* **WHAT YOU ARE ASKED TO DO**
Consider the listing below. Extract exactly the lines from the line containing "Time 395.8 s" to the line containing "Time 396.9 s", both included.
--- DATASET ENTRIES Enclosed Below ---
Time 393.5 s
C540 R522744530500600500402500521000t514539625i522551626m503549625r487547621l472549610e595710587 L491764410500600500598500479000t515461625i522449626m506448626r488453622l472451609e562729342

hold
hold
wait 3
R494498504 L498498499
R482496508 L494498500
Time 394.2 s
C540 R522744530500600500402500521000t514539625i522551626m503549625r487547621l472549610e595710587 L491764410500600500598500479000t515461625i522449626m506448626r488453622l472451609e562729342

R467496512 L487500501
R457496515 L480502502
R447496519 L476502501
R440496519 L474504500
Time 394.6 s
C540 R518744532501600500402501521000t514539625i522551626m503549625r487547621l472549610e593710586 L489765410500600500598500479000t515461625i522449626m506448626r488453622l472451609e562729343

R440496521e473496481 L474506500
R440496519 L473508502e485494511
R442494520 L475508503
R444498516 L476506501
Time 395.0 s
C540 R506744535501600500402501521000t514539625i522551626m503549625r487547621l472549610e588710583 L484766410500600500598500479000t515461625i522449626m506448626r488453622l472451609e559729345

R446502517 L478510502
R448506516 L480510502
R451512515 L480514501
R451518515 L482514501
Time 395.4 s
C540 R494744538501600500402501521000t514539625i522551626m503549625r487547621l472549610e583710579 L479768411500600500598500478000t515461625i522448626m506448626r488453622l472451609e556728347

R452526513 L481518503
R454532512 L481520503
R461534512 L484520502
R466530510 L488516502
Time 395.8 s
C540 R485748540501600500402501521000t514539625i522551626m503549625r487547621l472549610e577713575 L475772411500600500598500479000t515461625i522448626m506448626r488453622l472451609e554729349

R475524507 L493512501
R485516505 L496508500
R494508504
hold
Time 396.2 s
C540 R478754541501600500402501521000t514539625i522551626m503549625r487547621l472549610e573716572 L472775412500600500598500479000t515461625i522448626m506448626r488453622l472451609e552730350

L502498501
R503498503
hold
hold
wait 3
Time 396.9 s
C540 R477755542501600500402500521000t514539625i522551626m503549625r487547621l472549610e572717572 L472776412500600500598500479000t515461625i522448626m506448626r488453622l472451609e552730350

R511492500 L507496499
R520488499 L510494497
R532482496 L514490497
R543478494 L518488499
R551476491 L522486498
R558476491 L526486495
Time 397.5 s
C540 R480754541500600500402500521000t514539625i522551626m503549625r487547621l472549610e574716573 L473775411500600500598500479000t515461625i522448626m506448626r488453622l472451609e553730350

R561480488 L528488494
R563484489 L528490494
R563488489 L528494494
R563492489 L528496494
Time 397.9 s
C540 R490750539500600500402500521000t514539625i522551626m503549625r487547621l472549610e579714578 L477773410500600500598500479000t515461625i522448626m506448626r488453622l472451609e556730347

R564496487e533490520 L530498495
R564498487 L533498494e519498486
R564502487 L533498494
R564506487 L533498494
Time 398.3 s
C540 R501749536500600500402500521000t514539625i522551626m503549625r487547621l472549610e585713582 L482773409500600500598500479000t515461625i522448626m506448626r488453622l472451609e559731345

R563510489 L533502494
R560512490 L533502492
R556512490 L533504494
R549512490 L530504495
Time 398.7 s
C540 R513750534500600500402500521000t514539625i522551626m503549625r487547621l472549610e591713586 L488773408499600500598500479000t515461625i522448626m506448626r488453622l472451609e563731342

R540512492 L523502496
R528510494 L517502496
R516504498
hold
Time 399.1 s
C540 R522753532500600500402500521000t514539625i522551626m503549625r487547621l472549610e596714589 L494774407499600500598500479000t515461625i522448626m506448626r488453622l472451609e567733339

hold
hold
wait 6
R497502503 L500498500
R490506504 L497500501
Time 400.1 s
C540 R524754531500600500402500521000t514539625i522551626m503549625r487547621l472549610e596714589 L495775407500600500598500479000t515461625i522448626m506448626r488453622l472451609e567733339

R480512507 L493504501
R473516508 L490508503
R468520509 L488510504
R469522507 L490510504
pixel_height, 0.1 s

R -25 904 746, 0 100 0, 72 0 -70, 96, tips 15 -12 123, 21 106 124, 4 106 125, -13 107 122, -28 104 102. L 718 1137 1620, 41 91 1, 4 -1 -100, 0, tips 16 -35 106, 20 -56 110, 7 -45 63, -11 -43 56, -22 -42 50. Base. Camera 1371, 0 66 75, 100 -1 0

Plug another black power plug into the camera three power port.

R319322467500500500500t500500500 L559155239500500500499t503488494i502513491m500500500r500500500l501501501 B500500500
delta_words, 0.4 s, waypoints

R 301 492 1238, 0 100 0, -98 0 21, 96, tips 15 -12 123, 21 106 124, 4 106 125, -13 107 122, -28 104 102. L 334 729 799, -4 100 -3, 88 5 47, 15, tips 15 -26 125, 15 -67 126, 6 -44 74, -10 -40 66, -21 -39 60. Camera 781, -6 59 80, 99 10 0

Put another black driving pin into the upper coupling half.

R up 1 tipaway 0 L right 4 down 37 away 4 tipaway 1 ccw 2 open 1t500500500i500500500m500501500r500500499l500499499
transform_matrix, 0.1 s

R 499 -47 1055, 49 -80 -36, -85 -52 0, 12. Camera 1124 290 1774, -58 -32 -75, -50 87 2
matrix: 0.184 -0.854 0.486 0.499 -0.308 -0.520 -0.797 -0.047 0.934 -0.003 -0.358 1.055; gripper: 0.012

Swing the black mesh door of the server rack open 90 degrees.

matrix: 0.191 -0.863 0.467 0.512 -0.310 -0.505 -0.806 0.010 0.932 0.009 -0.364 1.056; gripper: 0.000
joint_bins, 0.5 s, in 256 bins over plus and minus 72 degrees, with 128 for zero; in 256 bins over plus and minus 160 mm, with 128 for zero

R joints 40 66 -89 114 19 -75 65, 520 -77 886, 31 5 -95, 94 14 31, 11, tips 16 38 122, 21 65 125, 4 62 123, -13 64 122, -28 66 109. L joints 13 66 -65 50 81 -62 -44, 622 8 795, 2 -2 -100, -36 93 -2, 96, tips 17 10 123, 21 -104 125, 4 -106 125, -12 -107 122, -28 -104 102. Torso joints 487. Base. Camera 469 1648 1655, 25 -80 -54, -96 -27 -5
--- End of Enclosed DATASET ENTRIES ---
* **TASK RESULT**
Time 395.8 s
C540 R485748540501600500402501521000t514539625i522551626m503549625r487547621l472549610e577713575 L475772411500600500598500479000t515461625i522448626m506448626r488453622l472451609e554729349

R475524507 L493512501
R485516505 L496508500
R494508504
hold
Time 396.2 s
C540 R478754541501600500402501521000t514539625i522551626m503549625r487547621l472549610e573716572 L472775412500600500598500479000t515461625i522448626m506448626r488453622l472451609e552730350

L502498501
R503498503
hold
hold
wait 3
Time 396.9 s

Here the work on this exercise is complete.